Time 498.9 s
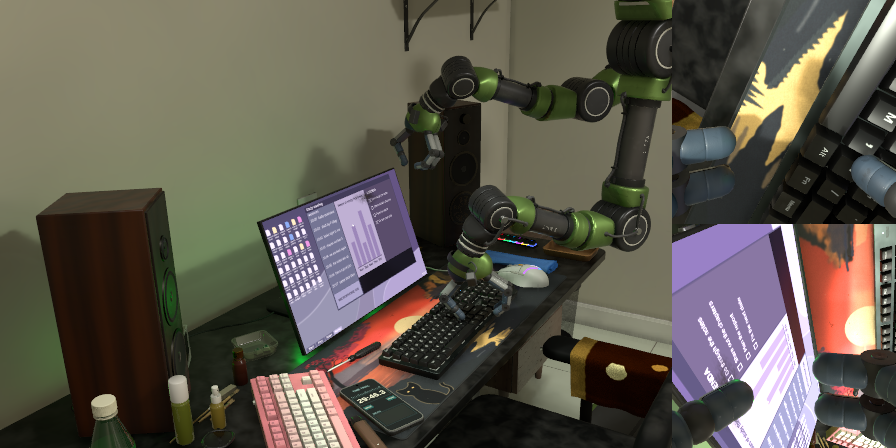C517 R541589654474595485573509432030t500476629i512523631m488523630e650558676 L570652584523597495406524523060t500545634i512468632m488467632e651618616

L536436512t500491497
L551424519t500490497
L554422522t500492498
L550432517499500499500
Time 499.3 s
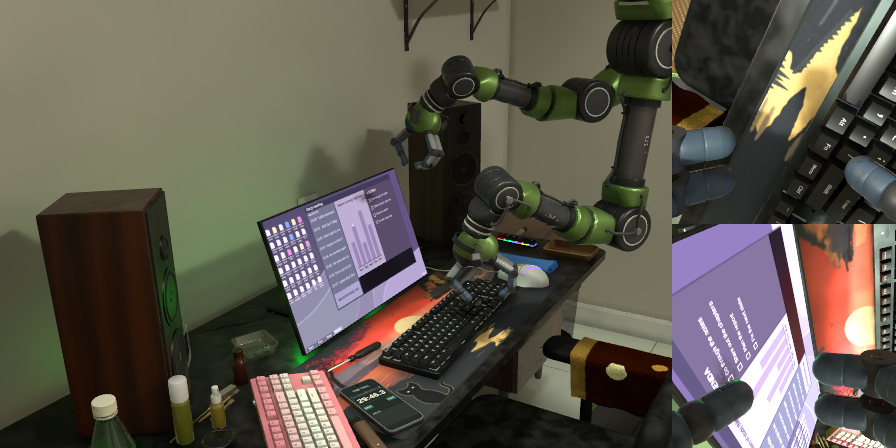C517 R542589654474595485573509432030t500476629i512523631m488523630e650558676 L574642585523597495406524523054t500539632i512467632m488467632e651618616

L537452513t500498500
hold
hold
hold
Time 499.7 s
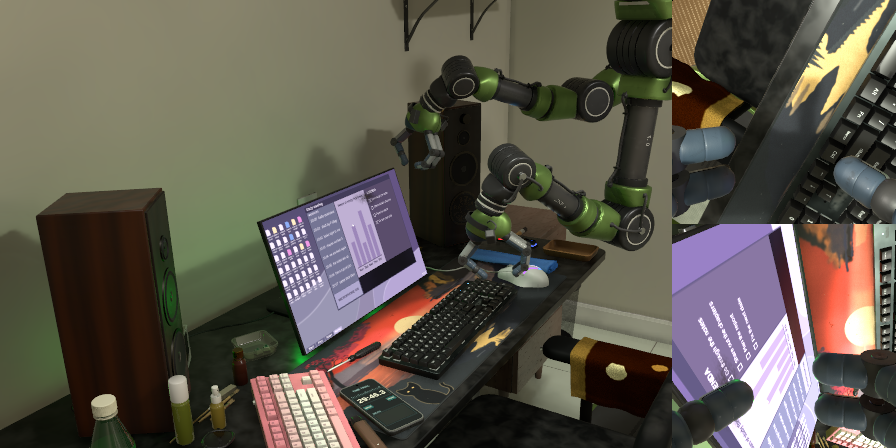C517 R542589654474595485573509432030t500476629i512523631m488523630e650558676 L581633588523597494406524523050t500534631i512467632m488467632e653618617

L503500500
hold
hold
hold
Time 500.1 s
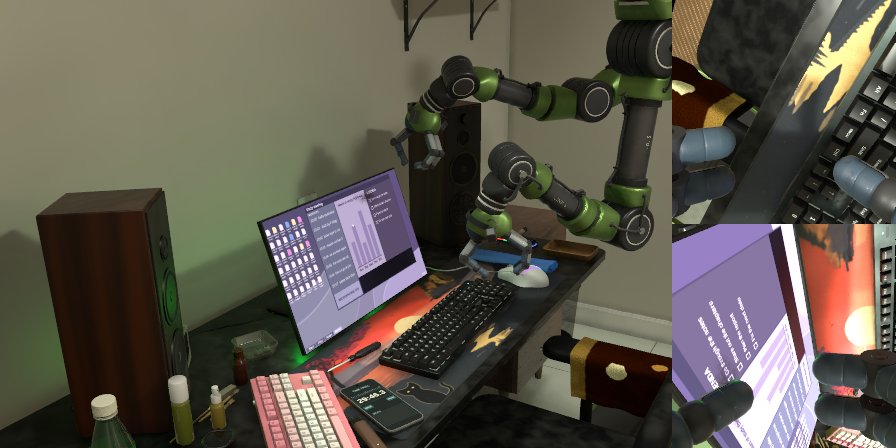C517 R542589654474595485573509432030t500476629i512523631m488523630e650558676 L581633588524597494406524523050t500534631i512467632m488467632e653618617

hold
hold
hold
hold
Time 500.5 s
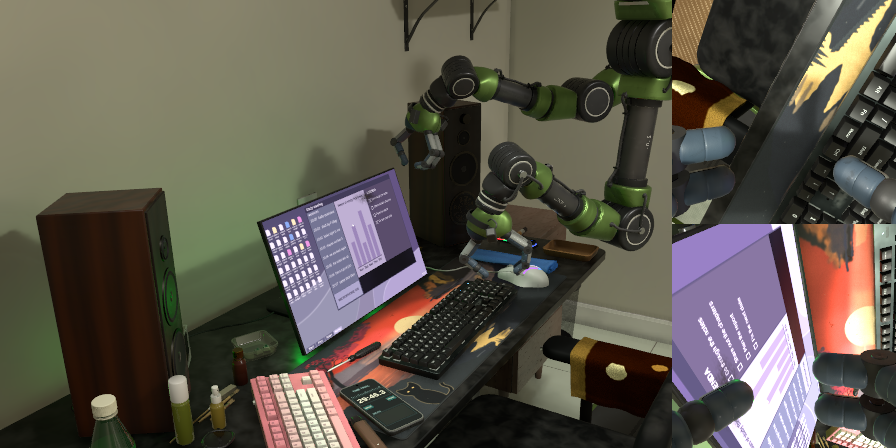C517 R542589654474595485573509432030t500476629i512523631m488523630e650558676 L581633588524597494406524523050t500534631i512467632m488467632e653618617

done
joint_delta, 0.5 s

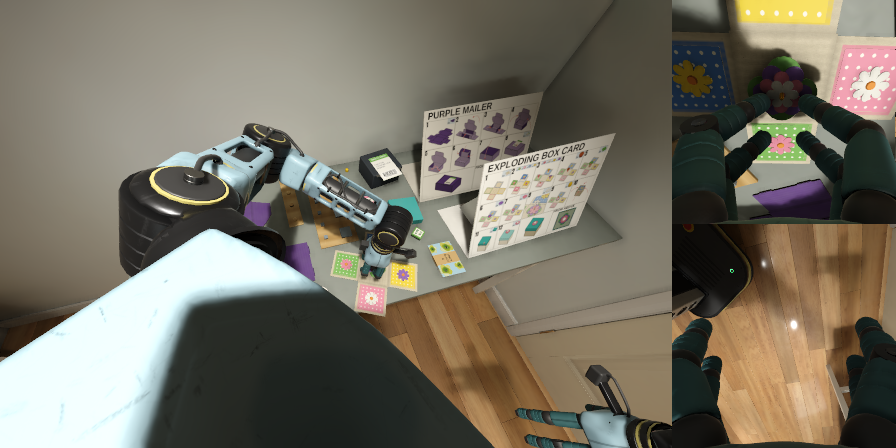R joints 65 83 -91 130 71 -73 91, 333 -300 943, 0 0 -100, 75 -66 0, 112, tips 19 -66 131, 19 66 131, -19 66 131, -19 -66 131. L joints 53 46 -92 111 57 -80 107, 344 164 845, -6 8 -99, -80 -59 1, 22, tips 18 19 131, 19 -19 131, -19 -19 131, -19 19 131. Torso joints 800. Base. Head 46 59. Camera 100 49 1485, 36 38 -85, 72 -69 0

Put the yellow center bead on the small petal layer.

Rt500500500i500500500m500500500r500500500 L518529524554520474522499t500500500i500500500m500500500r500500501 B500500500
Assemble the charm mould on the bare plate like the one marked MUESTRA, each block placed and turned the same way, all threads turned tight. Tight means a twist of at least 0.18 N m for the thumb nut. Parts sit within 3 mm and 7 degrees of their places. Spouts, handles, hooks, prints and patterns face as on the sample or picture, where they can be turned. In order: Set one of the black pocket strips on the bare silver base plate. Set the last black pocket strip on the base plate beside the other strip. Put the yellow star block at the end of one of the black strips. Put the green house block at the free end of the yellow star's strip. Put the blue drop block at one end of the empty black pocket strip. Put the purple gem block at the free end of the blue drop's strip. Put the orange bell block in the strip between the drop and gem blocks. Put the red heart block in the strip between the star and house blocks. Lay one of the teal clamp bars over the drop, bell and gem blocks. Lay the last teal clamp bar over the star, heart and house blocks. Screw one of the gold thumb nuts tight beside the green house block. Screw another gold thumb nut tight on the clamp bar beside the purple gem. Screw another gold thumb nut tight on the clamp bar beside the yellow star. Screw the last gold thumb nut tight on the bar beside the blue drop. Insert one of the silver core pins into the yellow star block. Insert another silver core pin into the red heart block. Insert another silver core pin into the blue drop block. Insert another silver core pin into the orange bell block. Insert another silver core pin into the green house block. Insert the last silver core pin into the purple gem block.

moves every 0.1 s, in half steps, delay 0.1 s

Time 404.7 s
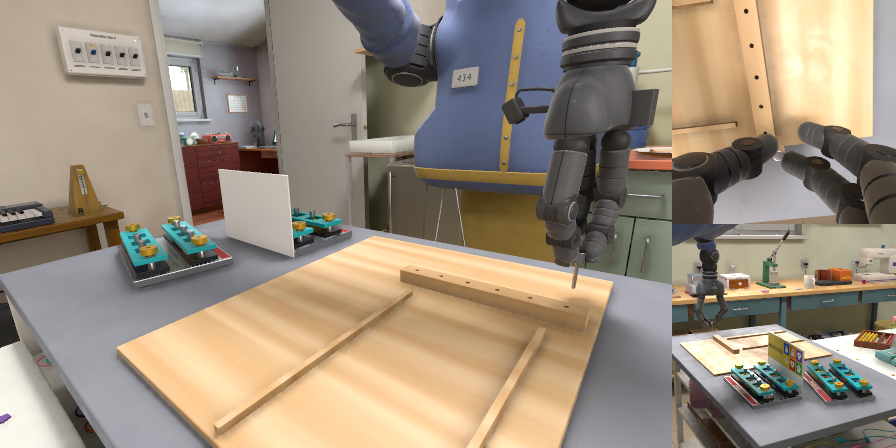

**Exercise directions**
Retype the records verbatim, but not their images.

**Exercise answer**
Time 498.9 s
C517 R541589654474595485573509432030t500476629i512523631m488523630e650558676 L570652584523597495406524523060t500545634i512468632m488467632e651618616

L536436512t500491497
L551424519t500490497
L554422522t500492498
L550432517499500499500
Time 499.3 s
C517 R542589654474595485573509432030t500476629i512523631m488523630e650558676 L574642585523597495406524523054t500539632i512467632m488467632e651618616

L537452513t500498500
hold
hold
hold
Time 499.7 s
C517 R542589654474595485573509432030t500476629i512523631m488523630e650558676 L581633588523597494406524523050t500534631i512467632m488467632e653618617

L503500500
hold
hold
hold
Time 500.1 s
C517 R542589654474595485573509432030t500476629i512523631m488523630e650558676 L581633588524597494406524523050t500534631i512467632m488467632e653618617

hold
hold
hold
hold
Time 500.5 s
C517 R542589654474595485573509432030t500476629i512523631m488523630e650558676 L581633588524597494406524523050t500534631i512467632m488467632e653618617

done
joint_delta, 0.5 s

R joints 65 83 -91 130 71 -73 91, 333 -300 943, 0 0 -100, 75 -66 0, 112, tips 19 -66 131, 19 66 131, -19 66 131, -19 -66 131. L joints 53 46 -92 111 57 -80 107, 344 164 845, -6 8 -99, -80 -59 1, 22, tips 18 19 131, 19 -19 131, -19 -19 131, -19 19 131. Torso joints 800. Base. Head 46 59. Camera 100 49 1485, 36 38 -85, 72 -69 0

Put the yellow center bead on the small petal layer.

Rt500500500i500500500m500500500r500500500 L518529524554520474522499t500500500i500500500m500500500r500500501 B500500500
Assemble the charm mould on the bare plate like the one marked MUESTRA, each block placed and turned the same way, all threads turned tight. Tight means a twist of at least 0.18 N m for the thumb nut. Parts sit within 3 mm and 7 degrees of their places. Spouts, handles, hooks, prints and patterns face as on the sample or picture, where they can be turned. In order: Set one of the black pocket strips on the bare silver base plate. Set the last black pocket strip on the base plate beside the other strip. Put the yellow star block at the end of one of the black strips. Put the green house block at the free end of the yellow star's strip. Put the blue drop block at one end of the empty black pocket strip. Put the purple gem block at the free end of the blue drop's strip. Put the orange bell block in the strip between the drop and gem blocks. Put the red heart block in the strip between the star and house blocks. Lay one of the teal clamp bars over the drop, bell and gem blocks. Lay the last teal clamp bar over the star, heart and house blocks. Screw one of the gold thumb nuts tight beside the green house block. Screw another gold thumb nut tight on the clamp bar beside the purple gem. Screw another gold thumb nut tight on the clamp bar beside the yellow star. Screw the last gold thumb nut tight on the bar beside the blue drop. Insert one of the silver core pins into the yellow star block. Insert another silver core pin into the red heart block. Insert another silver core pin into the blue drop block. Insert another silver core pin into the orange bell block. Insert another silver core pin into the green house block. Insert the last silver core pin into the purple gem block.

moves every 0.1 s, in half steps, delay 0.1 s

Time 404.7 s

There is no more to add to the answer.